Call him Stretch. Kevin’s his real name, but Stretch is what Kevin asks people to call him. Is it because he’s stretched so thin? Stretch is a bummed out, burned-out limo driver in Los Angeles. Yes, his name is Stretch, one of those obtuse single-name guys like Bullet or Kojak or Batman. Here, Stretch is Patrick Wilson. He talks a lot during his own film. So very much. He talks an irritatingly obvious amount. For example, when a competing limo driver shows up at Stretch’s bungled pick-up for a seemingly insane David Hasselhoff (a real cameo), he offers up this crackling observation of his competitor:
“The ‘Jovi.’ He lorded over his company Cossack with an iron fist and a white-maned hair metal band wig that looked like Dog the Bounty Hunter had been dropped into a deep fryer. I don’t care how it sounds. That hair scared the living shit out of me.”
It’s not Marlowe, that’s for sure. It’s not even Thompson. What is this? Wait, why would Stretch, let alone any person, talk like this?
…oh no.
Hey, Joe Carnahan, did you not get the memo? Everyone stopped trying to play Quentin Tarantino over a decade ago, and you’re just annoying folks now. Didn’t you get tired from over-exerting yourself with Smokin’ Aces, The A-Team, and Blood, Guts, Bullets, and Octane? We get it. You’ve got spunk. You once pitched Aces as if Fellini made an action film, and we’ve been snickering at that ever since. Still, it’s 2014, and now you’re making a hyperactive variation on Collateral: down-on-his luck chauffeur wanders into the night and witnesses seedy things, from Mexican/Russian organized crime to luchador minis running out of an orgy. Stop it. Be somber, Joe. No need to be petty. We really like your sterner stuff, like Narc and The Grey.
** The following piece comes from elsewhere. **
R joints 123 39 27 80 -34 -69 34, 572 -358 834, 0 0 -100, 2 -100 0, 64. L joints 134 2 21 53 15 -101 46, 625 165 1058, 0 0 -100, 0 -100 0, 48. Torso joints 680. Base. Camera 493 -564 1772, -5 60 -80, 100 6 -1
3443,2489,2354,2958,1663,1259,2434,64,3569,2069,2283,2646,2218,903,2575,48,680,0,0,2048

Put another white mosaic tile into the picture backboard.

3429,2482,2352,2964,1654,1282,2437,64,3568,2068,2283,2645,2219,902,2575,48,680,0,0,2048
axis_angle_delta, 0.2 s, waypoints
Deep beneath the snotty showboating is a funny concept: a black comedy about competing limo drivers and L.A.’s vanity-driven, liar-loving culture. When Stretch wants to have a laugh and mock the shallows of the City of Angels, it’s amusing, like a second-tier FX sitcom about dicks.
When it tries to talk tough, playing fast and loose with a “dude’s crazy night” concept, Stretch runs out of gas quickly. The last act settles down only after too much ground is covered, when you quit trying to keep up. It’s then that the film finally crystallizes its nutty, willful plot twists, and quits with all the narration.
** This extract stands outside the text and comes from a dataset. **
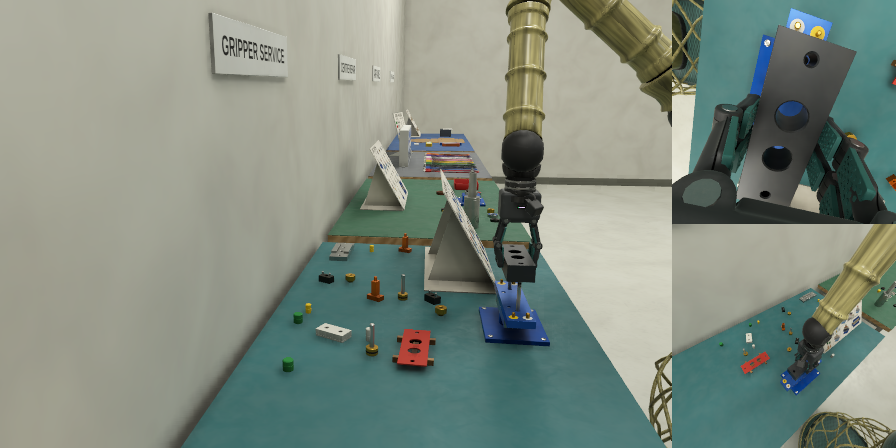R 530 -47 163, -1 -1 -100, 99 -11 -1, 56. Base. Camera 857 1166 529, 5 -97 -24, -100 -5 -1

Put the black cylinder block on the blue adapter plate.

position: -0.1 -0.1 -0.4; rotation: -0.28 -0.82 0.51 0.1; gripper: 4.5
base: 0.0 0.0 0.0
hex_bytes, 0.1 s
Wilson’s never seemed so beat, and you’ll know why. Ed Helms is a ghost haunting Stretch. Stretch encounters the dumbest voices and accents imaginable via cops and mobsters. Cheap rock and synth music pervades; an M83 “Outro” knock-off happens, likely because this baby went straight to video with limited budget. Chris Pine is an eccentric billionaire, sporting little more than a child’s tiger backpack, a jockstrap, and an enormous beard and wig.
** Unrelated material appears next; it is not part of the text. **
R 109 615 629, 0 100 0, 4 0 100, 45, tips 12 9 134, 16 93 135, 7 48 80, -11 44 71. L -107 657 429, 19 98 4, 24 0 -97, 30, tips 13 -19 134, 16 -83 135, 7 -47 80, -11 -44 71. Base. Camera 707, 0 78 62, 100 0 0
Stretch thinks it’s so damn clever, and is totally self-satisfied with its over-written dialogue. It’s complacent with its “fucks” and temper-tantrum rantings. Stretch hollers, and Stretch pontificates. Think that’s harsh? In one moment, Pine waxes philosophical about being a firestarter to Stretch, while sitting in the back of the long black car. Then he starts a fire, setting the limo ablaze and conceptually reigniting Stretch’s life. Sweet metaphor, bro.